Above is the only one presence of using the module and 'available' key is fetched:

'available': 102005473280


So if you want to reproduce we need to add debug also to the 3rd usage and we can easily confirm during reproduction if available is present or no.

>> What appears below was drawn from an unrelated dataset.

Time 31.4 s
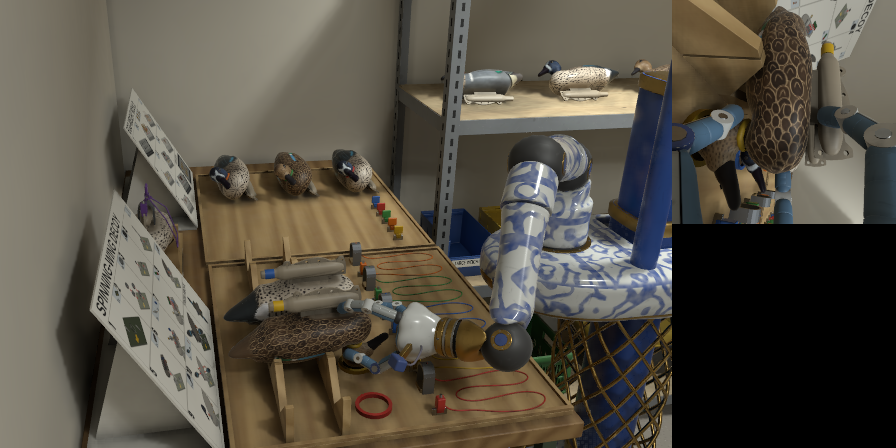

Comment 30 Asaf Rachmani 2020-08-06 08:20:36 UTC

(In reply to Guilherme Santos from comment #26)
> I wouldn't say so Michal... As the activation of the storage domain and all
> the report dealt by vdsm is handled by installation itself under the hood.
> The activation task comes before the failing, so I assume the SD is
> activated by then.
> I can try to disrupt the vdsm in the middle of the installation, after the
> activation task i.e., to try to reproduce it, but not sure. I'll post here
> if I get able to do it.

Were you able to reproduce the issue?

Comment 31 Guilherme Santos 2020-08-31 13:49:29 UTC
(In reply to Asaf Rachmani from comment #30)
> 
> (In reply to Guilherme Santos from comment #26)
> > I wouldn't say so Michal... As the activation of the storage domain and all
> > the report dealt by vdsm is handled by installation itself under the hood.
> > The activation task comes before the failing, so I assume the SD is
> > activated by then.
> > I can try to disrupt the vdsm in the middle of the installation, after the
> > activation task i.e., to try to reproduce it, but not sure. I'll post here
> > if I get able to do it.
> 
> Were you able to reproduce the issue?

I wasn't

Comment 32 Asaf Rachmani 2020-09-01 09:11:22 UTC
Following comment 14 and comment 31 closing it as WORKSFORME.